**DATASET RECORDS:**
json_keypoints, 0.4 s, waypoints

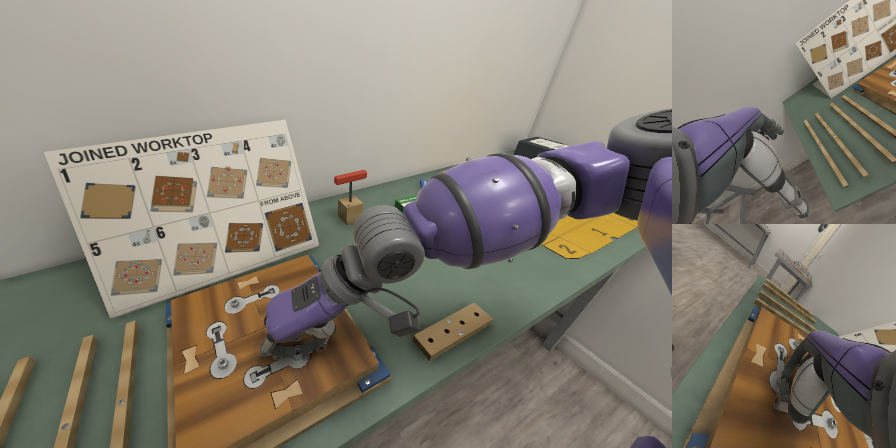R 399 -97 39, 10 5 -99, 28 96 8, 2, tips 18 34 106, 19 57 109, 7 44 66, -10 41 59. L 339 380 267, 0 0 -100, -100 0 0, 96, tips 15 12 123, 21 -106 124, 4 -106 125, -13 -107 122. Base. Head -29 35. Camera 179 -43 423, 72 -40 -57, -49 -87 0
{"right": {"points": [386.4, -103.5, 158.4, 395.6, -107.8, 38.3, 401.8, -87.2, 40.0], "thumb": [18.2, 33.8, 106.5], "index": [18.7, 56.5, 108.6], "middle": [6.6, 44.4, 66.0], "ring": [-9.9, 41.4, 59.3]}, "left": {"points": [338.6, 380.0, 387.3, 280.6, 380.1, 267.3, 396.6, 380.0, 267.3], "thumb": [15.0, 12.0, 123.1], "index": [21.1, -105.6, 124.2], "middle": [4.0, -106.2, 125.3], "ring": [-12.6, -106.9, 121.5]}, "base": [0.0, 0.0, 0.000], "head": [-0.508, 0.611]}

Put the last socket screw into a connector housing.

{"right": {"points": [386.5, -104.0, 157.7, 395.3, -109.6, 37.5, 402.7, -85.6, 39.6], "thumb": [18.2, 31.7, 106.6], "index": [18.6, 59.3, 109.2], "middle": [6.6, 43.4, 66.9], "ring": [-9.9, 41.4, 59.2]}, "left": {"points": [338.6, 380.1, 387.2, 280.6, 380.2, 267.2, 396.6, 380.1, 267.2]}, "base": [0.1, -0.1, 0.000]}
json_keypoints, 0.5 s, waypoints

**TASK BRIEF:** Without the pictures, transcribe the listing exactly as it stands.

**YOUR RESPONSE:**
json_keypoints, 0.4 s, waypoints

R 399 -97 39, 10 5 -99, 28 96 8, 2, tips 18 34 106, 19 57 109, 7 44 66, -10 41 59. L 339 380 267, 0 0 -100, -100 0 0, 96, tips 15 12 123, 21 -106 124, 4 -106 125, -13 -107 122. Base. Head -29 35. Camera 179 -43 423, 72 -40 -57, -49 -87 0
{"right": {"points": [386.4, -103.5, 158.4, 395.6, -107.8, 38.3, 401.8, -87.2, 40.0], "thumb": [18.2, 33.8, 106.5], "index": [18.7, 56.5, 108.6], "middle": [6.6, 44.4, 66.0], "ring": [-9.9, 41.4, 59.3]}, "left": {"points": [338.6, 380.0, 387.3, 280.6, 380.1, 267.3, 396.6, 380.0, 267.3], "thumb": [15.0, 12.0, 123.1], "index": [21.1, -105.6, 124.2], "middle": [4.0, -106.2, 125.3], "ring": [-12.6, -106.9, 121.5]}, "base": [0.0, 0.0, 0.000], "head": [-0.508, 0.611]}

Put the last socket screw into a connector housing.

{"right": {"points": [386.5, -104.0, 157.7, 395.3, -109.6, 37.5, 402.7, -85.6, 39.6], "thumb": [18.2, 31.7, 106.6], "index": [18.6, 59.3, 109.2], "middle": [6.6, 43.4, 66.9], "ring": [-9.9, 41.4, 59.2]}, "left": {"points": [338.6, 380.1, 387.2, 280.6, 380.2, 267.2, 396.6, 380.1, 267.2]}, "base": [0.1, -0.1, 0.000]}
json_keypoints, 0.5 s, waypoints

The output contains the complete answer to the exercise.